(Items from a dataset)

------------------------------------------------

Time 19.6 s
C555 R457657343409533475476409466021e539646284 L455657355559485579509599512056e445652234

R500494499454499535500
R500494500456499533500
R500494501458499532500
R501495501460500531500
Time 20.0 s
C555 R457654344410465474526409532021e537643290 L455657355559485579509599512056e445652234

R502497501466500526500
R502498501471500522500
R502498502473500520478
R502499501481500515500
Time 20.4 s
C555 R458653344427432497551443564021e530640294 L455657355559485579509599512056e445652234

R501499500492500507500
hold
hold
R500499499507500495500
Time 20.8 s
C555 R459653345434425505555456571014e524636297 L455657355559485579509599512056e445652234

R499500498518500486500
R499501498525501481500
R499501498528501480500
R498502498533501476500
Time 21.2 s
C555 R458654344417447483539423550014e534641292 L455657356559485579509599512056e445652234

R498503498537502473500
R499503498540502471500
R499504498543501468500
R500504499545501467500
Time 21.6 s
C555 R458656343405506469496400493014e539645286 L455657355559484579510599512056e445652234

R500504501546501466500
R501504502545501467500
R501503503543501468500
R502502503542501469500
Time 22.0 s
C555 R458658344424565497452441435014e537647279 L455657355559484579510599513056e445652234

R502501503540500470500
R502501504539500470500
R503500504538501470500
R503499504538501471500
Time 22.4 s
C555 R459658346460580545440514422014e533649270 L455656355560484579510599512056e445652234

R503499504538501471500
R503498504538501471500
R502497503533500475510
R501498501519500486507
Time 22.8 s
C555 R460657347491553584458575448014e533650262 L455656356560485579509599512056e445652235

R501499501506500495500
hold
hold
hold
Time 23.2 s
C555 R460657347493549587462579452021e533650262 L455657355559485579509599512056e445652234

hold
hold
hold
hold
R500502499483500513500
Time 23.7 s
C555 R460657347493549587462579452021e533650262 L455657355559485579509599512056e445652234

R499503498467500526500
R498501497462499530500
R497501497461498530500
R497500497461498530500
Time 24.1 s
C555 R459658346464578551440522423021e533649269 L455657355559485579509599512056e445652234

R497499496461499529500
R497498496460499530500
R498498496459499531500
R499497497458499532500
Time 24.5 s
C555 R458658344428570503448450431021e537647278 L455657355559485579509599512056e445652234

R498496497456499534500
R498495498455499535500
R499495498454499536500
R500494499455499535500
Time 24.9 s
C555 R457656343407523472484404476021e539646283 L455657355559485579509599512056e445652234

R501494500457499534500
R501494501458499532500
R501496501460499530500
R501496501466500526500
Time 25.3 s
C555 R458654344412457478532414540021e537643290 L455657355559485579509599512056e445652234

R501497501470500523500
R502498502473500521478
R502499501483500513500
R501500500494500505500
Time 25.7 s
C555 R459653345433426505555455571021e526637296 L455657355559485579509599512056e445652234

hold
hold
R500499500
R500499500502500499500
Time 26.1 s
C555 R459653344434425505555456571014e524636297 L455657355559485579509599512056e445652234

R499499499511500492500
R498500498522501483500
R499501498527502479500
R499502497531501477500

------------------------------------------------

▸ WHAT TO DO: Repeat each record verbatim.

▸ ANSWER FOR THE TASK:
Time 19.6 s
C555 R457657343409533475476409466021e539646284 L455657355559485579509599512056e445652234

R500494499454499535500
R500494500456499533500
R500494501458499532500
R501495501460500531500
Time 20.0 s
C555 R457654344410465474526409532021e537643290 L455657355559485579509599512056e445652234

R502497501466500526500
R502498501471500522500
R502498502473500520478
R502499501481500515500
Time 20.4 s
C555 R458653344427432497551443564021e530640294 L455657355559485579509599512056e445652234

R501499500492500507500
hold
hold
R500499499507500495500
Time 20.8 s
C555 R459653345434425505555456571014e524636297 L455657355559485579509599512056e445652234

R499500498518500486500
R499501498525501481500
R499501498528501480500
R498502498533501476500
Time 21.2 s
C555 R458654344417447483539423550014e534641292 L455657356559485579509599512056e445652234

R498503498537502473500
R499503498540502471500
R499504498543501468500
R500504499545501467500
Time 21.6 s
C555 R458656343405506469496400493014e539645286 L455657355559484579510599512056e445652234

R500504501546501466500
R501504502545501467500
R501503503543501468500
R502502503542501469500
Time 22.0 s
C555 R458658344424565497452441435014e537647279 L455657355559484579510599513056e445652234

R502501503540500470500
R502501504539500470500
R503500504538501470500
R503499504538501471500
Time 22.4 s
C555 R459658346460580545440514422014e533649270 L455656355560484579510599512056e445652234

R503499504538501471500
R503498504538501471500
R502497503533500475510
R501498501519500486507
Time 22.8 s
C555 R460657347491553584458575448014e533650262 L455656356560485579509599512056e445652235

R501499501506500495500
hold
hold
hold
Time 23.2 s
C555 R460657347493549587462579452021e533650262 L455657355559485579509599512056e445652234

hold
hold
hold
hold
R500502499483500513500
Time 23.7 s
C555 R460657347493549587462579452021e533650262 L455657355559485579509599512056e445652234

R499503498467500526500
R498501497462499530500
R497501497461498530500
R497500497461498530500
Time 24.1 s
C555 R459658346464578551440522423021e533649269 L455657355559485579509599512056e445652234

R497499496461499529500
R497498496460499530500
R498498496459499531500
R499497497458499532500
Time 24.5 s
C555 R458658344428570503448450431021e537647278 L455657355559485579509599512056e445652234

R498496497456499534500
R498495498455499535500
R499495498454499536500
R500494499455499535500
Time 24.9 s
C555 R457656343407523472484404476021e539646283 L455657355559485579509599512056e445652234

R501494500457499534500
R501494501458499532500
R501496501460499530500
R501496501466500526500
Time 25.3 s
C555 R458654344412457478532414540021e537643290 L455657355559485579509599512056e445652234

R501497501470500523500
R502498502473500521478
R502499501483500513500
R501500500494500505500
Time 25.7 s
C555 R459653345433426505555455571021e526637296 L455657355559485579509599512056e445652234

hold
hold
R500499500
R500499500502500499500
Time 26.1 s
C555 R459653344434425505555456571014e524636297 L455657355559485579509599512056e445652234

R499499499511500492500
R498500498522501483500
R499501498527502479500
R499502497531501477500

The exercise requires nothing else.